Dear Walt, Loren, Wheelz, and mid-60s Buick lovers,
I bet the perpetrators are going to be in for quite a shock when the hi-dollar 'Chevelle SS' they thought they got turns out to be something that is going to be very difficult to get rid of.
It is interesting how a lower production and higher quality vehicle like our Buicks has less interest and overall top end value then the belly button cars.
Good for us in one way, not so in another.
Sadly it reminds us that part of the collector car game is nostalgia and what cars got
"remembered." Chevy and Ford so dominate the market that they shape popular culture in a way other brands fail to do. The difference between Chevy and GM has never been that large and it is growing smaller.

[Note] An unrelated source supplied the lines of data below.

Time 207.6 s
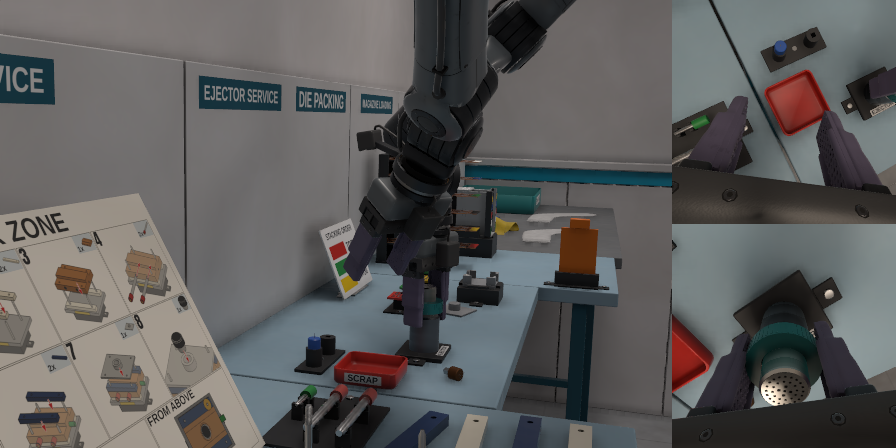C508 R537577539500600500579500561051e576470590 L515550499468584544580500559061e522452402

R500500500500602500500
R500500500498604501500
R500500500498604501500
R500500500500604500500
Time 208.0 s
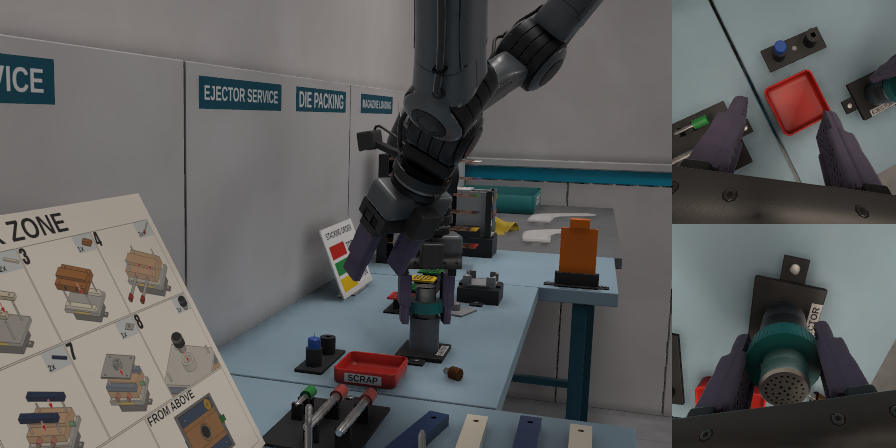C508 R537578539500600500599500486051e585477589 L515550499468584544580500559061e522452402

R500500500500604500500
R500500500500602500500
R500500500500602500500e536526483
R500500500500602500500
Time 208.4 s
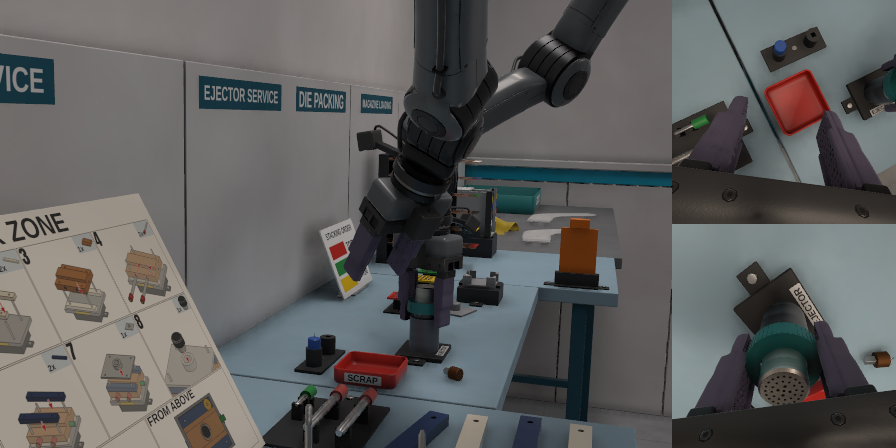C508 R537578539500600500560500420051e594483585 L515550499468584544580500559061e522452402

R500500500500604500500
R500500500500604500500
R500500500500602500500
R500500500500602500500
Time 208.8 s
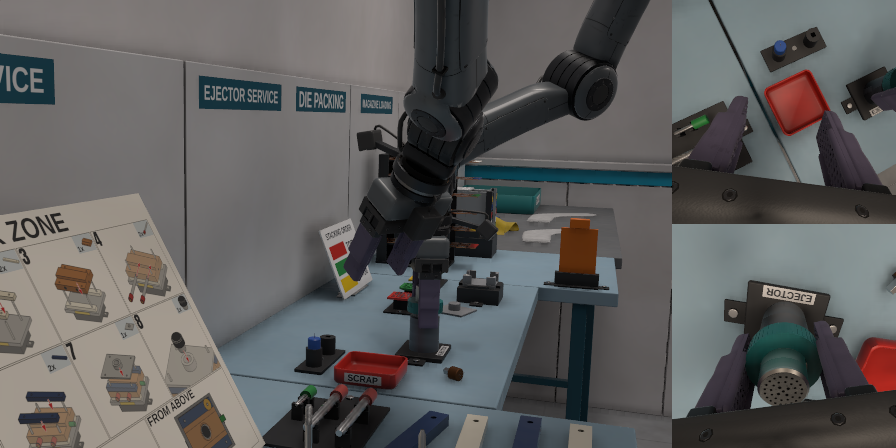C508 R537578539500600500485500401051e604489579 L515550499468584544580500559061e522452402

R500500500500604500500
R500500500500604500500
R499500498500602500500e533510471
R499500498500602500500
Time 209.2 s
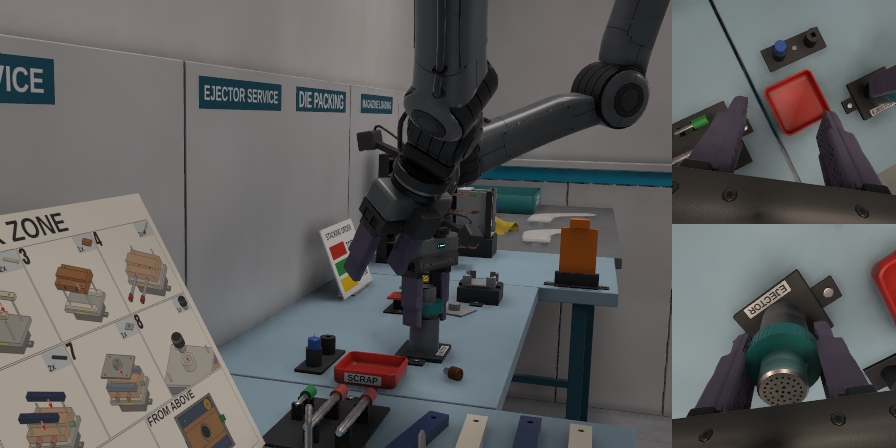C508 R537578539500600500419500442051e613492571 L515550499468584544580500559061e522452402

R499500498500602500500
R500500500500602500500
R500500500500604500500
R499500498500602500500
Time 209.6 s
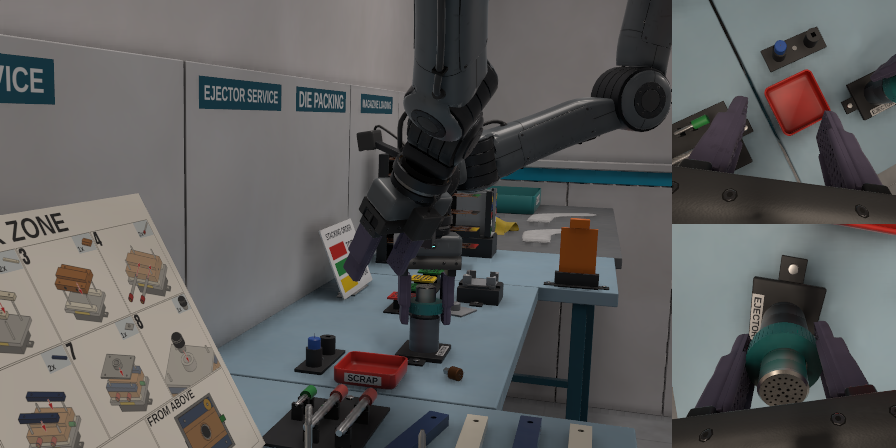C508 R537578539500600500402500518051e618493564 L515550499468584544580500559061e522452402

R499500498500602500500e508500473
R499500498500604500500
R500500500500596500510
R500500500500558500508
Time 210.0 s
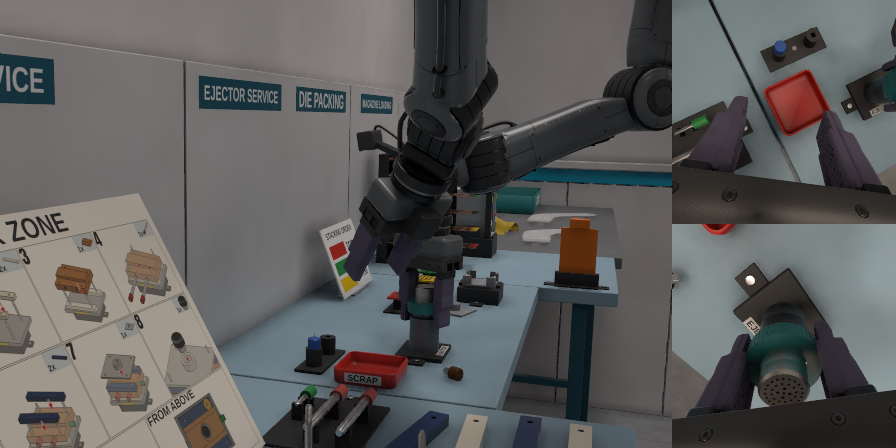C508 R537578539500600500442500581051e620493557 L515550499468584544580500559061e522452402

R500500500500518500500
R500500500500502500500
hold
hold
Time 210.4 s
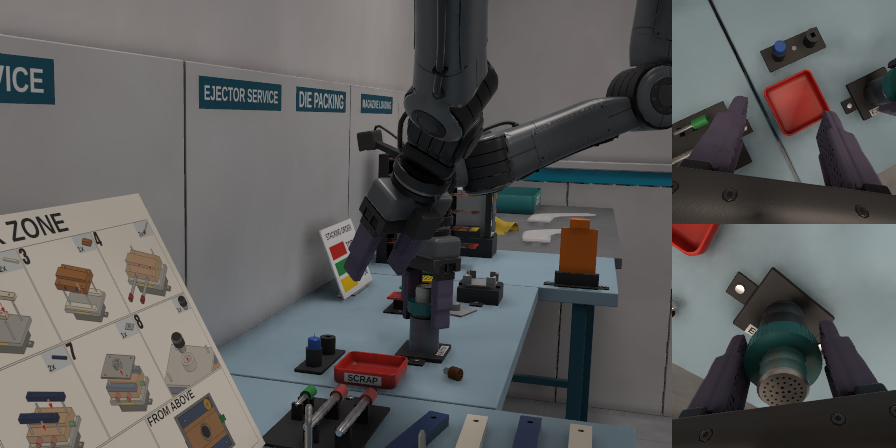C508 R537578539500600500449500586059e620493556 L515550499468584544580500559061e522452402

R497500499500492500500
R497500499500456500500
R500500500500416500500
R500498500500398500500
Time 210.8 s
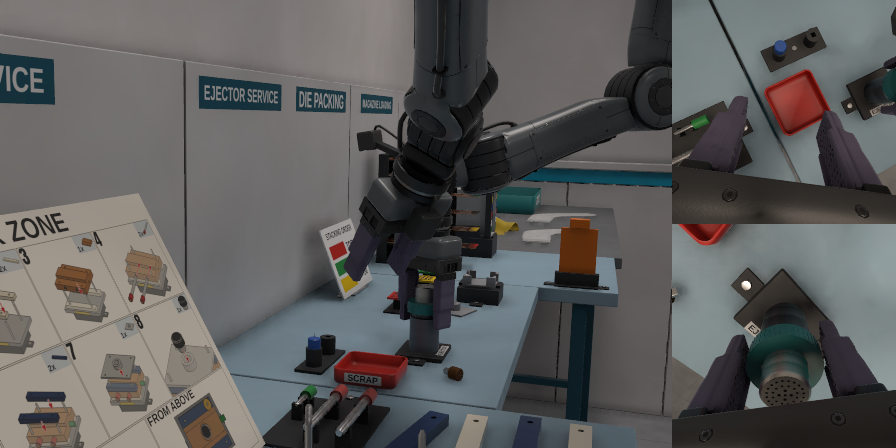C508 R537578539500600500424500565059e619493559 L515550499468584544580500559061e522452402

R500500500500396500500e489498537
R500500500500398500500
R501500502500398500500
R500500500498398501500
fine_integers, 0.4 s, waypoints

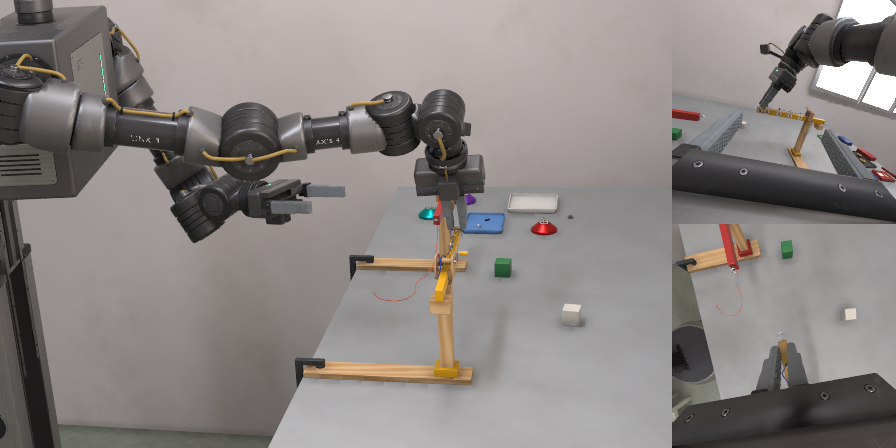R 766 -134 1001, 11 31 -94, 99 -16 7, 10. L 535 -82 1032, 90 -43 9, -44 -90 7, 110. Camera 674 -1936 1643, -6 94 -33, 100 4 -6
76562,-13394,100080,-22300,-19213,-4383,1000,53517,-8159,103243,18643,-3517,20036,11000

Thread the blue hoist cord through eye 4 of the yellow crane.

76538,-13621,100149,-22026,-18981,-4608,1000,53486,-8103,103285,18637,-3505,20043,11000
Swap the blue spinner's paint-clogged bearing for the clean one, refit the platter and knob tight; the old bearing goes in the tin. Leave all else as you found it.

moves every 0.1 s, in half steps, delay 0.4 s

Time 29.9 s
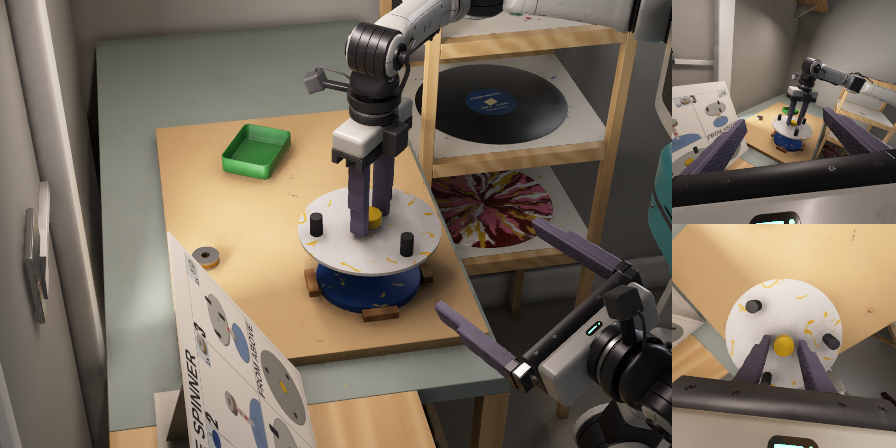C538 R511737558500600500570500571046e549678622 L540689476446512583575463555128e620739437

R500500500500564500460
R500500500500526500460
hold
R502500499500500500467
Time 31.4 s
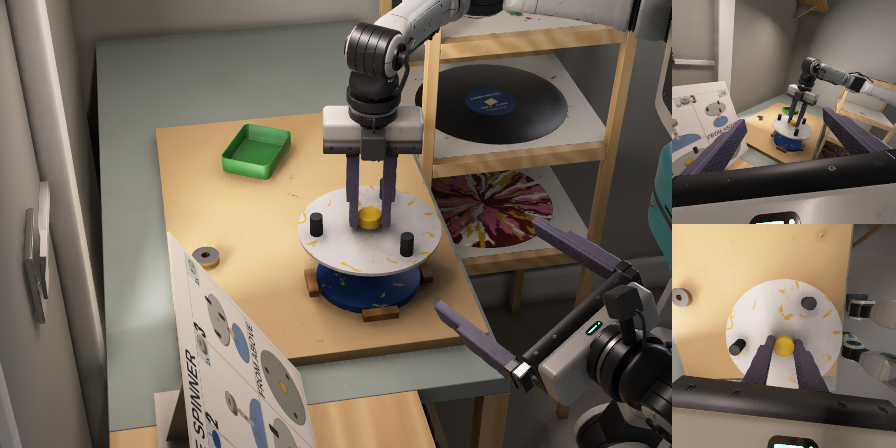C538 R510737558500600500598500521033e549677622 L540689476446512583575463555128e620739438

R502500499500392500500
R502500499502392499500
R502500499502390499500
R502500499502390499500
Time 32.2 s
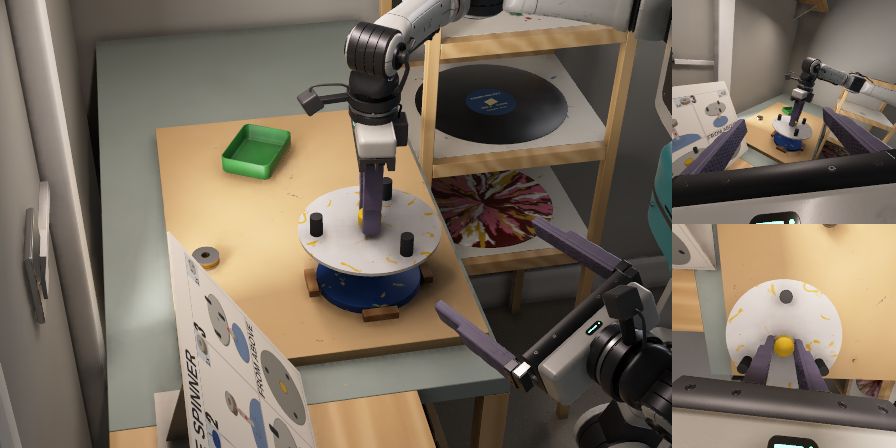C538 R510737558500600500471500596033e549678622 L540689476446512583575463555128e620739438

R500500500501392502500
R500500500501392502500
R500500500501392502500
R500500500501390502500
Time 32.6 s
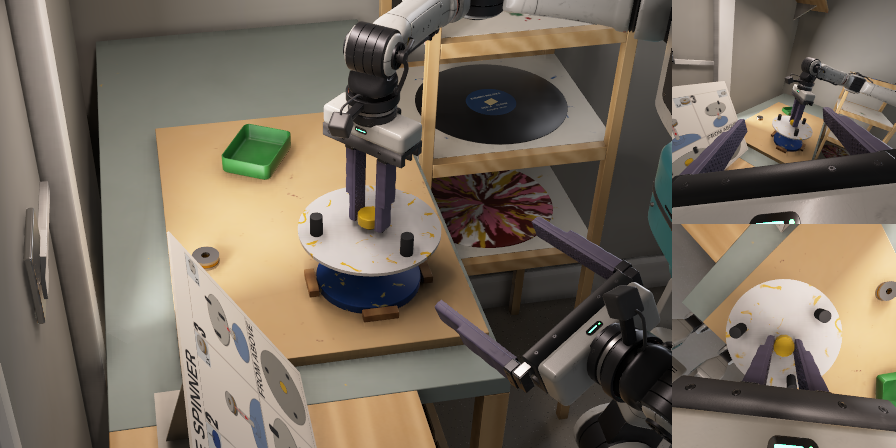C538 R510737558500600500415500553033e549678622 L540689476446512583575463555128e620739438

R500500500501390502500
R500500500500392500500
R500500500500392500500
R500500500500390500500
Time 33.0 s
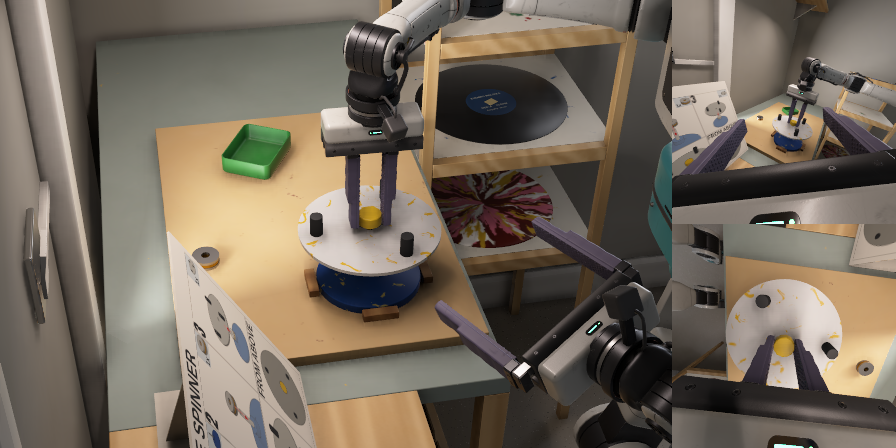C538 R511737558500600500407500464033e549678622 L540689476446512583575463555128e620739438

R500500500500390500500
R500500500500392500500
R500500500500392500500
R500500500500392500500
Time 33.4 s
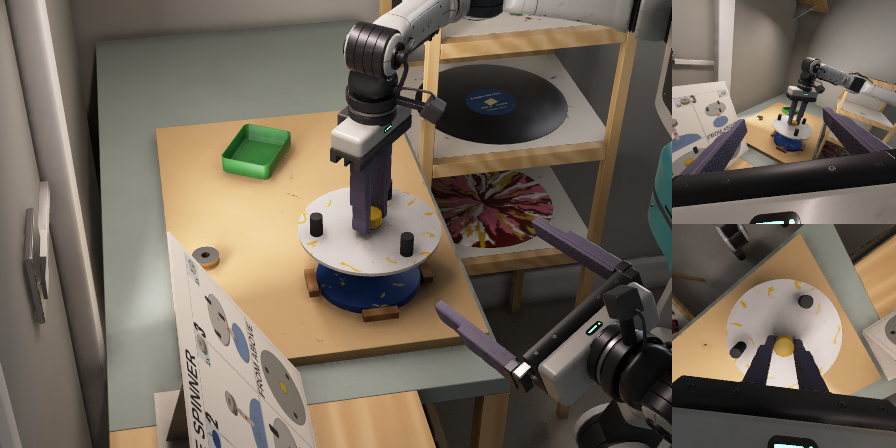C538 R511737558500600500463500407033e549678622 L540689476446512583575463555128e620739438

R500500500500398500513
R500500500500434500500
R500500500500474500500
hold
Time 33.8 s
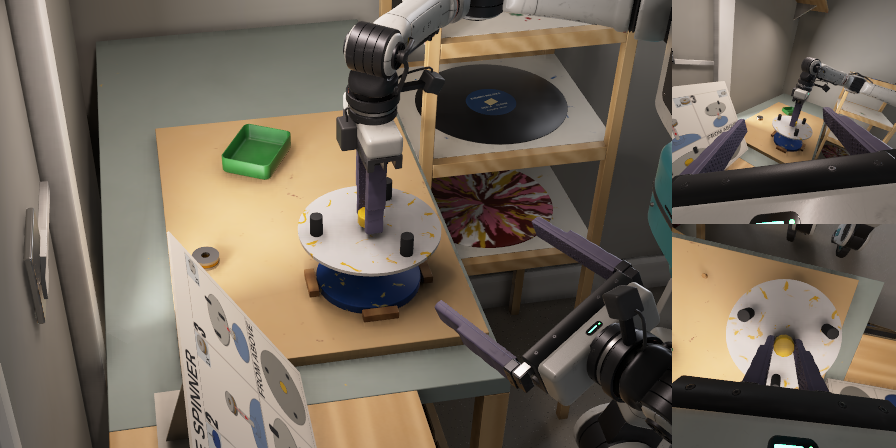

My sister's 2009 Chevy Cobalt as a GM logo on the side and doesn't have a lot of Chevy branding. Does GM really believe in its divisions or not?
In the 1960s GM did want each division to find its market niche, but even then upper management wasn't being even-handed so that every division to seek out that niche. I suppose GM assumed that guys who started out poor and could only afford a Chevy would nonetheless
"gravitate" to a Buick if they were successful. Had this happened all GM divisions would have thrived. I think instead a sizeable fraction of first-time Chevy buyer would remain loyal to Chevy not just GM. People who switched brands might jump ship completely to Ford, Mopar, and the rest. So it took a rare bird to be loyal to a brand like Buick. There just aren't enough people with memories like that to drive the nostalgia about classic Buicks.
Strange how a bit of sociology ultimately drives the very hard-nosed business of car prices.